Coding Standards

Vibe coding policy

In the beginning I used LLM's only sparingly. Mainly as a tutor to learn Rust concepts which I then would apply myself. As the development progressed I used it more and more, also as a research tool.

I used VS Code as my IDE and experimented with some LLM extensions. That is where things went wrong. I gave them access to the codebase and they made a mess of it. That was a good lesson. I only used LLM's in a chatbot since and copy-pasted what I deemed was good and adjusted as needed. That was painful but safe.

About halfway development I got the change to use cursor.ai with Claude Code and never looked back (for coding). I set it up such that it would never make code changes by itself, but giving it full visibility into your codebase is a godsend.

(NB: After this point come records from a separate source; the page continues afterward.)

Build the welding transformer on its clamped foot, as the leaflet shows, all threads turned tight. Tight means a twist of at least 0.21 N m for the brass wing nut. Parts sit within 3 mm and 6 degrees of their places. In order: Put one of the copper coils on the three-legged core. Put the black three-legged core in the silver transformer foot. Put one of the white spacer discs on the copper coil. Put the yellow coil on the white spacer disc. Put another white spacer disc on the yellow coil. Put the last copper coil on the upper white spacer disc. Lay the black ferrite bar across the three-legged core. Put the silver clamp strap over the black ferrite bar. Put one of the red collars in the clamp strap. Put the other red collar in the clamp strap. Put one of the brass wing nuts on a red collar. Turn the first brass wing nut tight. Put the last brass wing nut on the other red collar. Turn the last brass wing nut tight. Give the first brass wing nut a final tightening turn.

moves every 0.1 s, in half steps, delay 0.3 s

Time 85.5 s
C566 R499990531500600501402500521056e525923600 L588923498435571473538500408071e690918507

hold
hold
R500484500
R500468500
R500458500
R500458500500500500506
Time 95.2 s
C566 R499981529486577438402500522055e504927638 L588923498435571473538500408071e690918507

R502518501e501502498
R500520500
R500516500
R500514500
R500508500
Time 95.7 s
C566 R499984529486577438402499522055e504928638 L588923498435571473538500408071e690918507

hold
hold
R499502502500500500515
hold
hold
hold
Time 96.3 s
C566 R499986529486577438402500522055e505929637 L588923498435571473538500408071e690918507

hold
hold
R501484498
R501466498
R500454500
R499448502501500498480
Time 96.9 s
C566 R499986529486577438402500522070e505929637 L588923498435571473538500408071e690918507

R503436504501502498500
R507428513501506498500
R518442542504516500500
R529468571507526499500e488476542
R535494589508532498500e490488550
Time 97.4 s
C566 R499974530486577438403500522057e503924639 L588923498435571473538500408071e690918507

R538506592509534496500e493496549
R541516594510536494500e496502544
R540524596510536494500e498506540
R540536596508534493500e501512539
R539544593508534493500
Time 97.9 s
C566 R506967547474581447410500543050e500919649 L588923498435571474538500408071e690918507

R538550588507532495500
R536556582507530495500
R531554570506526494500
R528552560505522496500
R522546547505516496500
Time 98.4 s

As my trust in Claude Code grew I let it do tedious work in the codebase. Boilerplate stuff mainly. For design work I use it as a tutor/mentor again. I also use it as a research tool to investigate what is idiomatic in certain topics, like api design and such.

This is not what I would define as vibe coding. That is letting an LLM build everything from a description you give. As a 'safe' experiment I did let cursor.ai completely implement all unit and api tests for the server component. IT is safe as it does not touch the main code, and it takes the tedious work of maintainting test from me. It produced more code than the game itself, but that kind of makes sense as there are a lot of corner cases and api endpoints to test.

cq-server

cq-server is structured per resource (user, game, player,etc) with 3 layers:

  1. The API layer
  2. The Service layer
  3. The DB layer

when an api call comes in it is handled by the router at the start of the resource specific rust file inside the handlers folder. This router calls the handler function in the same file. This handler function typically has the following structure:

  1. api-doc
  2. the function signature with garde's where possible
  3. the access check. this will check is the user has permission to call this api endpoint and if it does, fetches the user record of the requester.
  4. call the service in the service layer
  5. format and return results if appropriate

The service layer for each resource contains all service functions for that resource. Aservice is typically structuered like this:

  1. Validations. run service specific validations. Abort when violated.
  2. Do transformations that are functionally needed
  3. Make changed to the DB using calls to the DB layer.
  4. Report where apprpriate (messages, emails, notification)
  5. Return to the API layer with return data where appropriate.

The DB layer takes care of all the SQL calls to the DB for whatever the services need.

Each layer can have helper functions. They are typically at the bottom of the files.